Foreign and Domestic Interaction in the Early Modern Printmaking Network
I presented the following poster at the Sixteenth Century Society Conference in New Orleans on October 18th, 2014. My participation in this conference was generously supported by a travel subvention granted by Iter.
Poster text
Research Questions
As printmaking became more and more popular in the Netherlands between 1500 and 1750, how did large-scale patterns of connection change between designers, plate cutters, and publishers? Specifically, when did Dutch artists tend to connect with foreign, versus domestic collaborators? How does the Dutch pattern of connection compare to other national schools?

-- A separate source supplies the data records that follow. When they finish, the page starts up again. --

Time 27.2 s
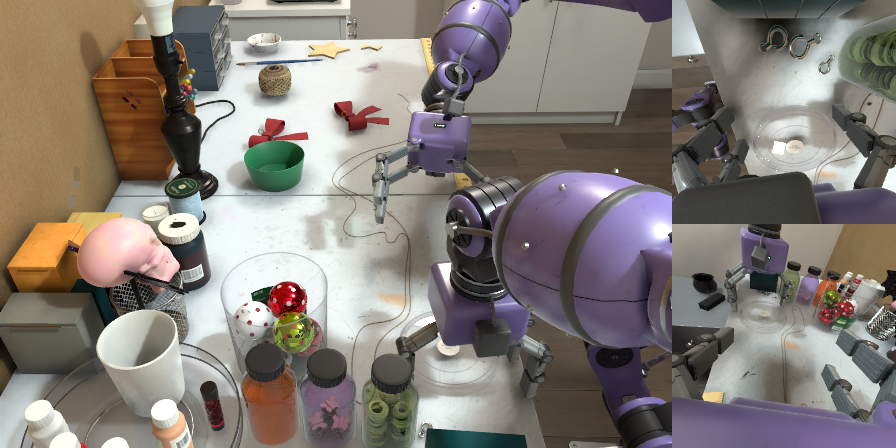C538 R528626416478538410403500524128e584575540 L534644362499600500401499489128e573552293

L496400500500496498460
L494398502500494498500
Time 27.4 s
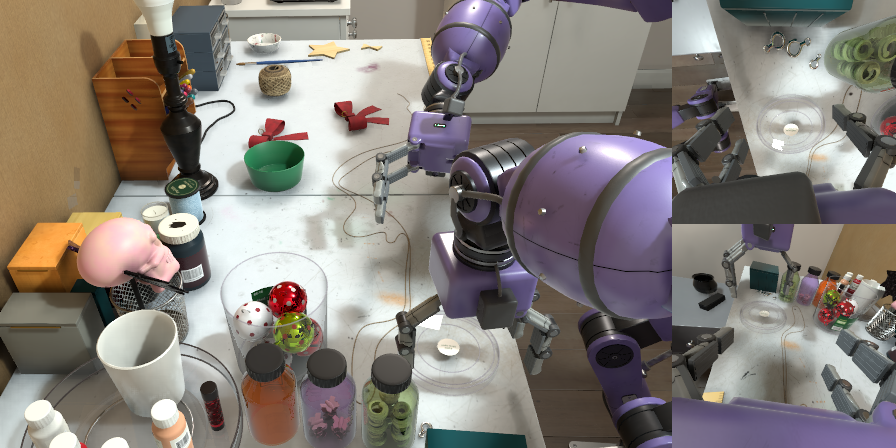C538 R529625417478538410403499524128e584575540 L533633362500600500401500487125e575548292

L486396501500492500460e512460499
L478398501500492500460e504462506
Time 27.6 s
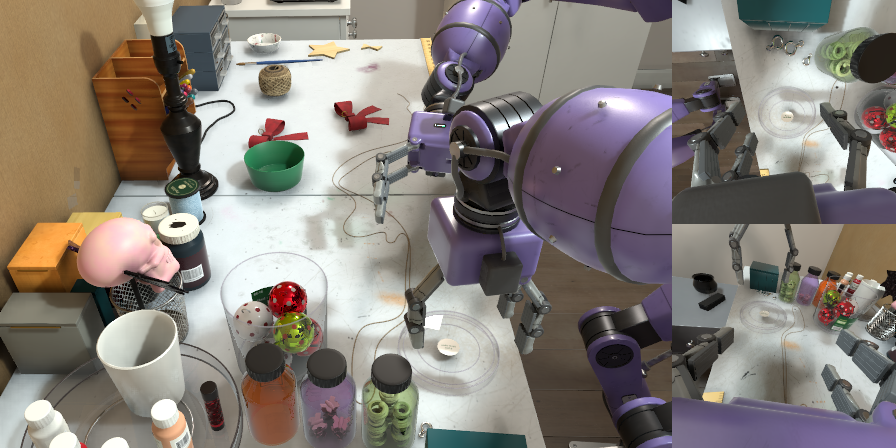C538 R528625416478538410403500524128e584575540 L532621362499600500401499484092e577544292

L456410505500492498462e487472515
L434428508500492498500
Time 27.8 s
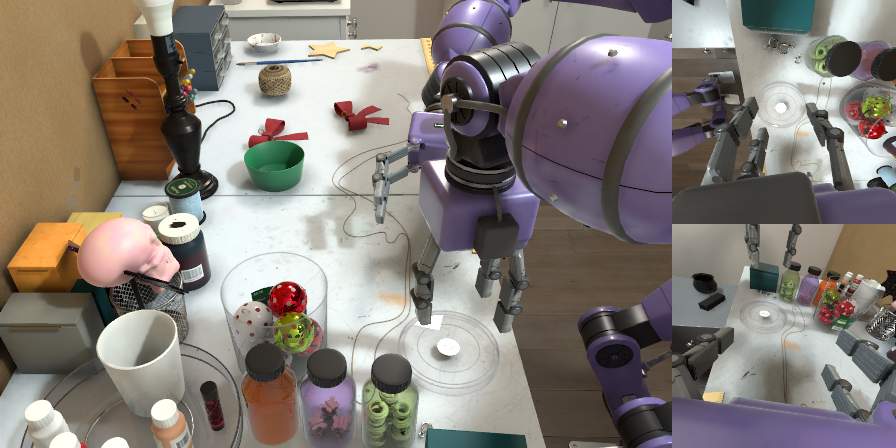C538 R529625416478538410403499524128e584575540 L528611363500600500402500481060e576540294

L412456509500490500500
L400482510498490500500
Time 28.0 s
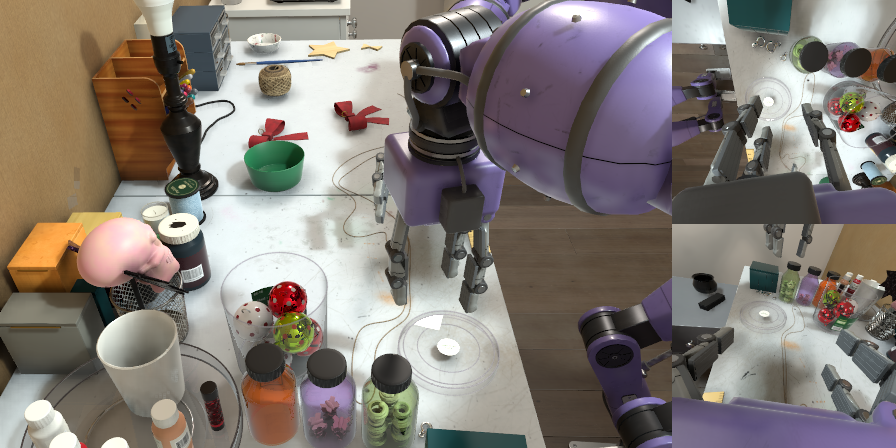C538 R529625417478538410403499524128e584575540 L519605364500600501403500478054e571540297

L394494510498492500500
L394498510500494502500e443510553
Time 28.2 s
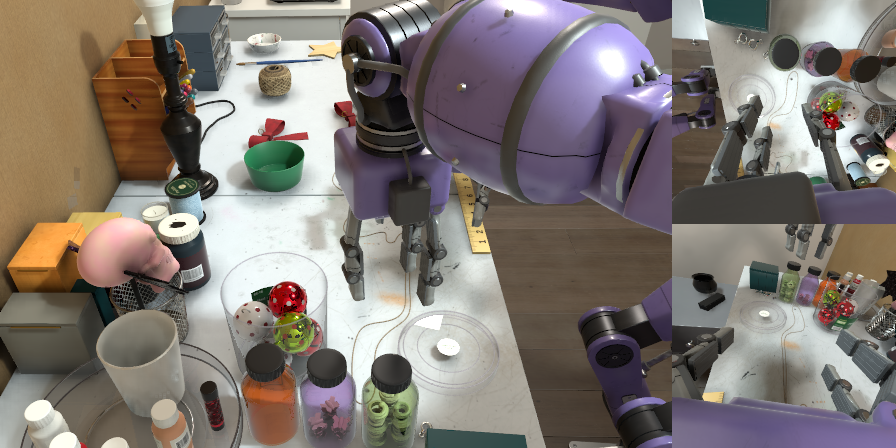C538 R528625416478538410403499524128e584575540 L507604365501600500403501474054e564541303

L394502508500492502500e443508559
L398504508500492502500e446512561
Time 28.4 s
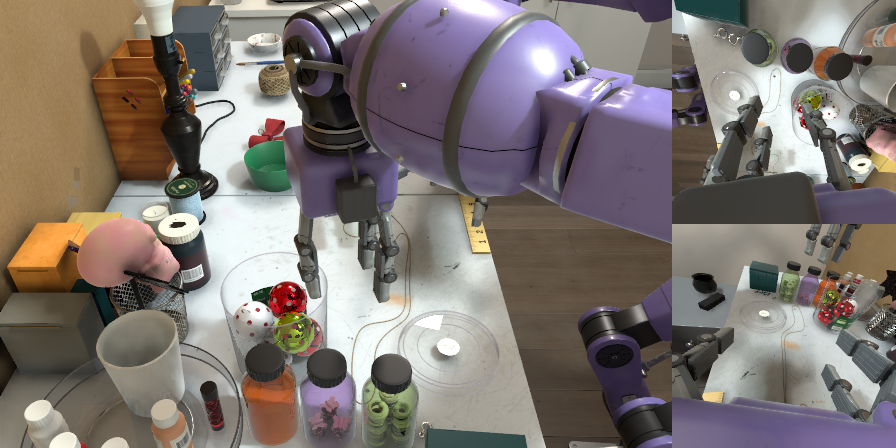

Method: Print Collection to Network
Drawing from the British Museum’s Linked Open Data repository, I created a dynamic network model in which artists are connected when they are associated with the production of a print in one of three roles: designer (either as an active participant, or simply “made after”), printmaker, and/or publisher. Using the iGraph package for R, I created subsets of the network using a ten-year-long rolling window. For each “time slice” of the network, I calculated certain measures at the network, national, and individual scales.1 Plotting the trends in these measures helps us understand changes in network structure over time.
Group-External/Group-Internal Index
The group-external/group-internal index measures the balance between connections actors make within a given group (e.g. artist nationality) versus those they make to actors outside that group.2
- EI index = 1: Only external connections
- EI index = 0: Equal number of internal and external connections.
- EI index = -1: Only internal connections
Results
Dutch artists primarily connected to foreign collaborators up until the 1570s. While the number of prints produced in each year increased only gradually, Dutch printmakers rapidly shifted inwardly during the 1580s. Between ½ to ¾ of their connections would be to fellow Dutch printmakers during the seventeenth century. Plotting the EI indicies of the most central artists over this time period illustrates how this balance shifted. However, some artists defied national trends in any given period. Although Dutch printmakers made the majority of their connections in 1570 with foreign collaborators, some like Hans Bol worked exclusively with fellow Dutch artists. On the other hand, in the 1640s, Cornelis Bloemaert, an engraver who did most of his work in Rome, made far more foreign connections than did his contemporaries.
International Comparisons
We observe the same rapid shift from majority-external to majority-internal connections in the French, English, and Flemish printmaking networks as well, each occurring at slightly different points. Conversely, German and Italian printmakers initially connected mostly inwardly, only gradually shifting towards majority-external connections around the turn of the seventeenth century.
Conclusions
These results suggest that artists from regions associated with the birth of printmaking tended to connect inwardly, while artists in areas without an established print infrastructure initially had to look beyond their home countries to find collaborators, at least until a critical mass of domestic printmaking potential had developed. Art historians should take these structural constraints into account when considering why particular artists pursued styles or subjects attractive to an international audience, versus those attractive to a domestic one.
It is also remarkable that shifts towards majority-domestic connections were precipitous, rather than gradual. Early modern printmaking networks tended towards a punctuated equilibrium pattern of structural change similar to many other types of complex systems.3 The seemingly-gradual growth and decline of print production between 1500–1750 masks more dramatic structural changes that should be taken into account when interpreting individual artists’ strategies.